Defendant's pension is a defined benefit plan for which the benefit will be determined on the date of defendant's retirement. Plaintiff's share, subject to the coverture fraction, will be calculated on the same date. Marx v. Marx, 265 N.J. Super. 418, 627 A.2d 691 (Ch.Div. 1993). The marital portion of a federal pension is distributed by way of a Court Order Approved for Processing (COAP) which must be drafted in accordance with the Code of Federal Regulations. Social security benefits are not ordinarily subject to equitable distribution. Hipsley v. Hipsley, 161 N.J. Super. 119, 390 A.2d 1220 (Ch.Div. 1978). Defendant argues, however, that because he is not entitled to receive social security under his federal pension, plaintiff's share of his pension should be offset for 50% of plaintiff's social security benefit. Moreover, defendant seeks to have plaintiff's social security benefit offset against his pension immediately upon his retirement. There are two questions to be determined here: whether defendant is entitled to an offset for plaintiff's social security and, assuming he is, whether an immediate offset is fair and equitable under the circumstances. Our research indicates there is no New Jersey case law addressing this issue. We look to other states for guidance.
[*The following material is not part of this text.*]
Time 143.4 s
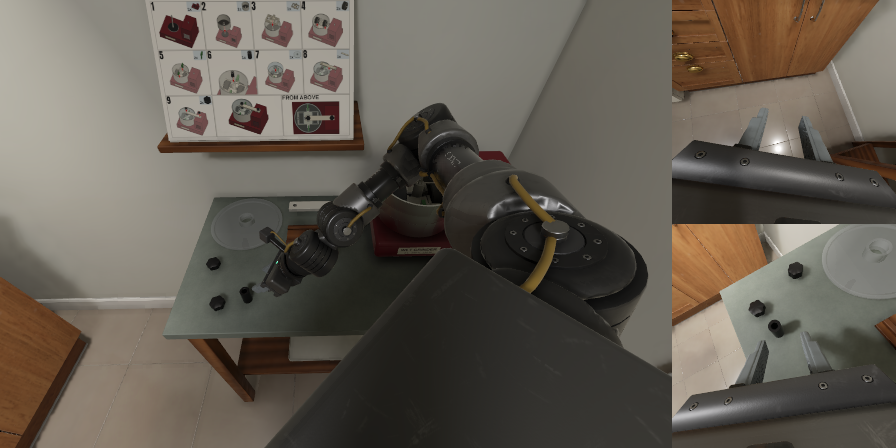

*305 In Smith v. Smith, 91 Ohio App.3d 248, 632 N.E.2d 555, 560 (1993), the Ohio Court of Appeals determined that social security benefits should be offset against a public employee's pension:

Social security, while not a divisible marital asset, must be considered when equitably allocating pension benefits. This is particularly important in the division of a PERS [Public Employment Retirement System] account. For, in general, participation in PERS exempts an employee from taxes imposed by the Federal Insurance Contributions Act ... and the Social Security Act.... While a public employee is not subject to social security taxes, neither does a public employee build credit in the social security program during his tenure in exempt public service. .. . Under the circumstances, an equitable distribution of pension benefits can be accomplished by offsetting plaintiff's potential social security monthly benefit against defendant's potential PERS monthly benefit and equitably apportioning the balance of the PERS monthly benefit between the parties.
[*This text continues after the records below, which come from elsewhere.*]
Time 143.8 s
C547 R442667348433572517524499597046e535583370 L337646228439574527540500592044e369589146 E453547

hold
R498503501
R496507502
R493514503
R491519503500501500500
The Ohio Appeals Court further stated:

... It is improper directly to offset the present value of one party's pension benefit by the present day value of the opposing party's social security benefits.... The appropriate method to consider the impact of social security benefits is to determine the monthly benefit the social security recipient will receive upon retirement. [emphasis added].

Id.

In Cornbleth v. Cornbleth, 580 A.2d 369, 397 Pa.Super. 421 (1990), the Pennsylvania Superior Court held that a portion of a public employee's pension should be excluded from the marital estate because of nonparticipation in social security. The excluded portion served to offset the receipt of social security benefits by the other party. That court held:

... it will be necessary to compute the present value of a Social Security benefit had the [public employee] been participating in the Social Security system. This present value should then be deducted from the present value of the [public] pension at which time a figure for the marital portion of the pension could be derived and included in the marital estate for distribution purposes. This process should result in equating, as near as possible, the two classes of individuals for equitable distribution purposes.

580 A.2d at 372.

In Cornbleth, the Pennsylvania court utilized present values because the parties had comparable pensions which could be offset for present, rather than deferred, distribution.

*306 Defendant's nonparticipation in social security enabled the parties to enjoy a greater disposable income during the marriage. Moreover, Mr. Troyan indicated that defendant will receive a substantially greater pension benefit to compensate for his lack of social security. The larger benefit will also be enjoyed by both parties because they will share it equally, subject to the coverture fraction. When plaintiff retires, however, she will have the additional advantage of social security.